Proud was updated by Stanley and revived by The LOST Theatre, London in 2012 to coincide with the 2012 Olympic Games.
The 2012 production was produced by LOST Theatre and directed by Oliver Jack.
The cast consisted of Parry Glasspool (Lewis McCain), Matthew Hebden (Tom Sanders), Virginia Byron (Rachel McCain), Charlie Carter (Mac), Claire Huskisson (Ally Ferris) and Ellen Sussams (Colleen McCain).

==Critical reception==

Critical reception for the 2009 production was generally good. Paul Vale of The Stage wrote, "John Stanley’s new play represents a sterling attempt to marry farcical comedy with weightier themes." QX Magazine criticized the play as "falling short of brilliant" due to its dual nature of being a drama and a comedy, however eventually concluding that, "...it makes a very welcome change for a gay play to aim to inspire rather than depress! Judging by the moist eyes at the curtain call it certainly succeeds at just that." RemoteGoat described it as a "clever farce", and gave it 4 stars.

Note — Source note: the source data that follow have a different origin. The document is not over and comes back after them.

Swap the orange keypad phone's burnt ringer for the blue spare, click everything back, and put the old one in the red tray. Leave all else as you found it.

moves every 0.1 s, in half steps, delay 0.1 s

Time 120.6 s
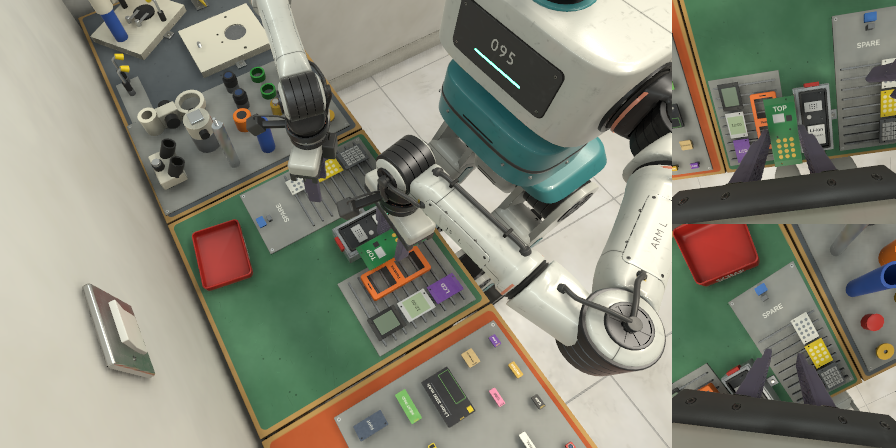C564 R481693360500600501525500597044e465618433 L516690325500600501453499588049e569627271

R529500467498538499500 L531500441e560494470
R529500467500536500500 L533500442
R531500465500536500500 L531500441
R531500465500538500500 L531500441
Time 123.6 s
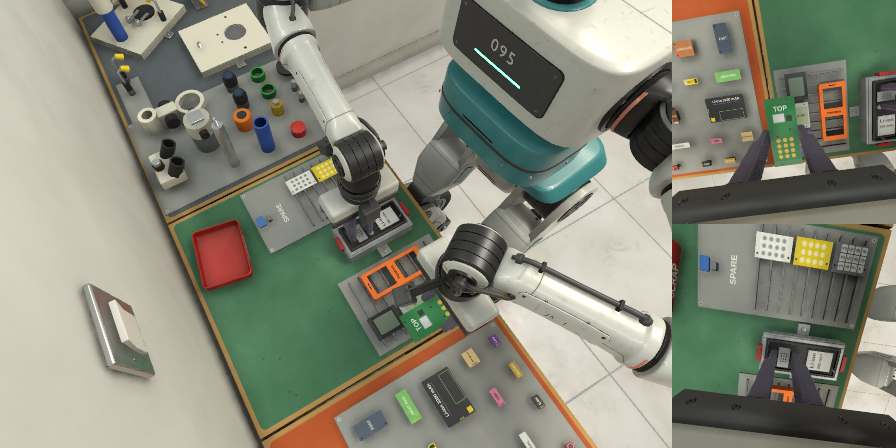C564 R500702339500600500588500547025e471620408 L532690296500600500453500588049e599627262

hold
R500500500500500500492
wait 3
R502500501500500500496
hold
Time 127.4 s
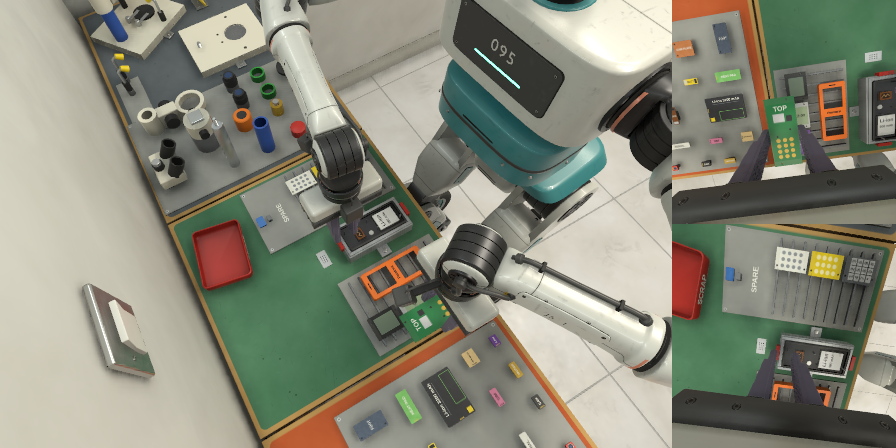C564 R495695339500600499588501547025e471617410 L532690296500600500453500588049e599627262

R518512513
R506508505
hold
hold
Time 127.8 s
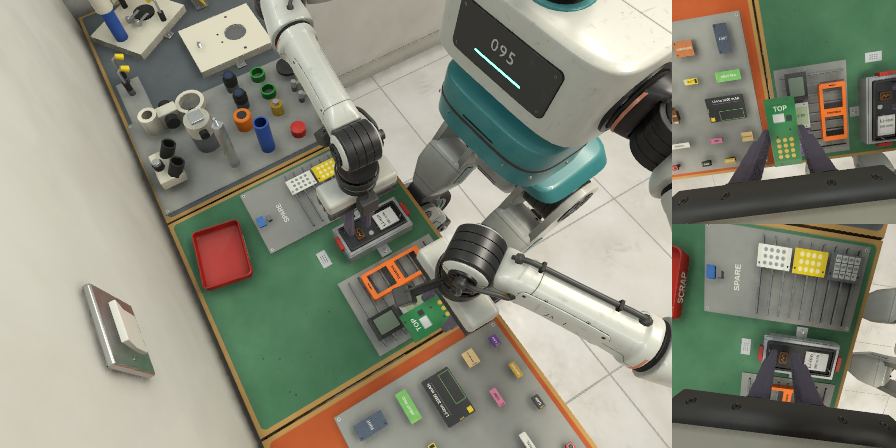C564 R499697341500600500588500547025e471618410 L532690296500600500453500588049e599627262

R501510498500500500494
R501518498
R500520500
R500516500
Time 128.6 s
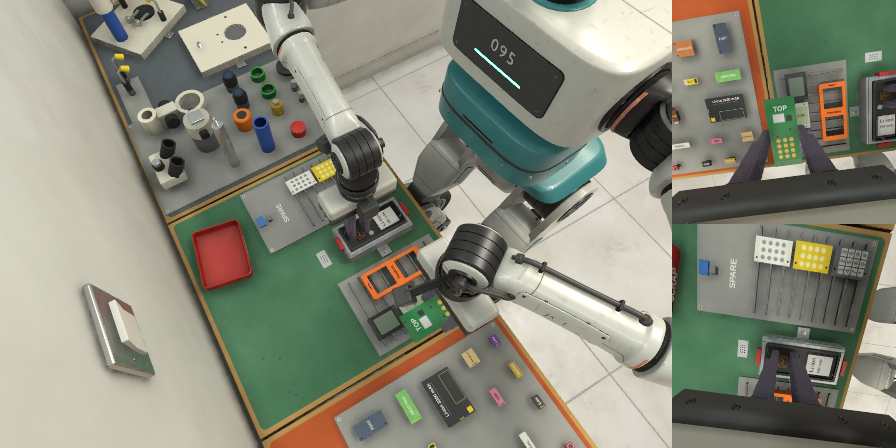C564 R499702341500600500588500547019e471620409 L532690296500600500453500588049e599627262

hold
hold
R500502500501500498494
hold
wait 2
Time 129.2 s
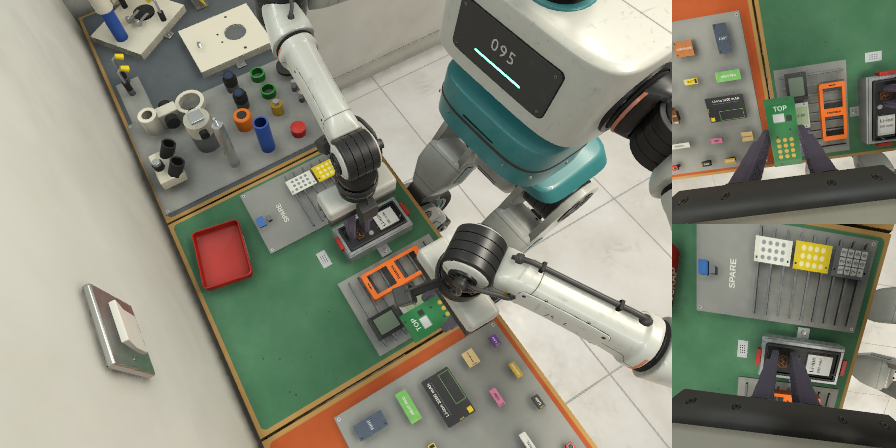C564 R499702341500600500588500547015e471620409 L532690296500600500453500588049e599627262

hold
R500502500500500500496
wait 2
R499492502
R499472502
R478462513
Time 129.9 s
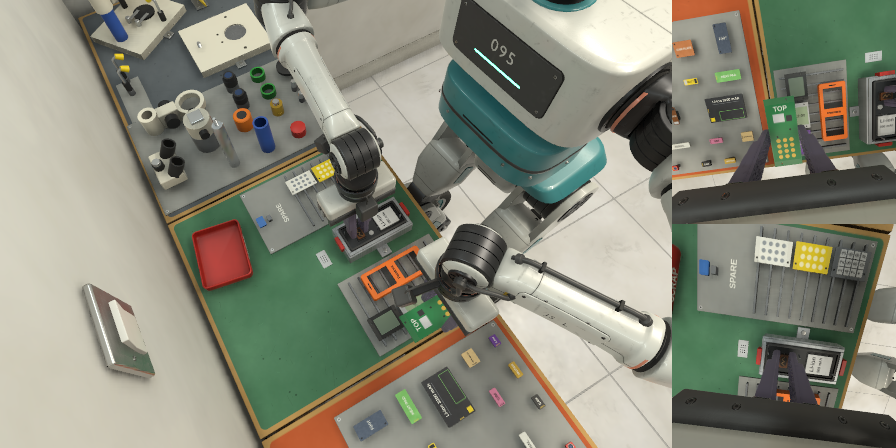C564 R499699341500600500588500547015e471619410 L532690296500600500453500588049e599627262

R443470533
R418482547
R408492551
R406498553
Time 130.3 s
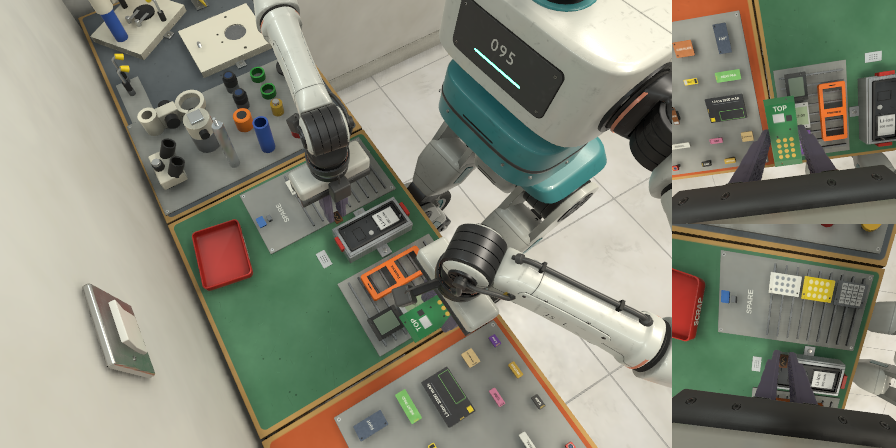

The 2012 revival garnered largely positive reviews. So So Gay, published an online review of the LOST revival production which said “Proud could be described as the meeting ground for Jonathan Harvey’s Beautiful People – a much loved show that is now considered a classic – and La Cage Aux Folles by Harvey Fierstein and Jerry Herman. Filled with likable characters and an ongoing attempt at deception and hidden identities, Proud written by John Stanley, may quickly develop its own little resting place along with those memorable and historically-important shows.” While QX magazine said “Stanley essentially subverts the classic farce genre playing with the scenario of ‘dinner party gone wild’. Stanley’s writing also keeps the action zipping along with some fantastic, snappy dialogue and some great comic one-liners. The play also covers themes wider than ‘just gay issues’ as we are party to scenes covering the themes of parenting, family conflict and the journey into adulthood, all presented to us in an entertaining, engaging and accessible style.”

Writer John Stanley has discussed the creation of Proud on a number of websites including Whatsonstage.com. and GaydarNation.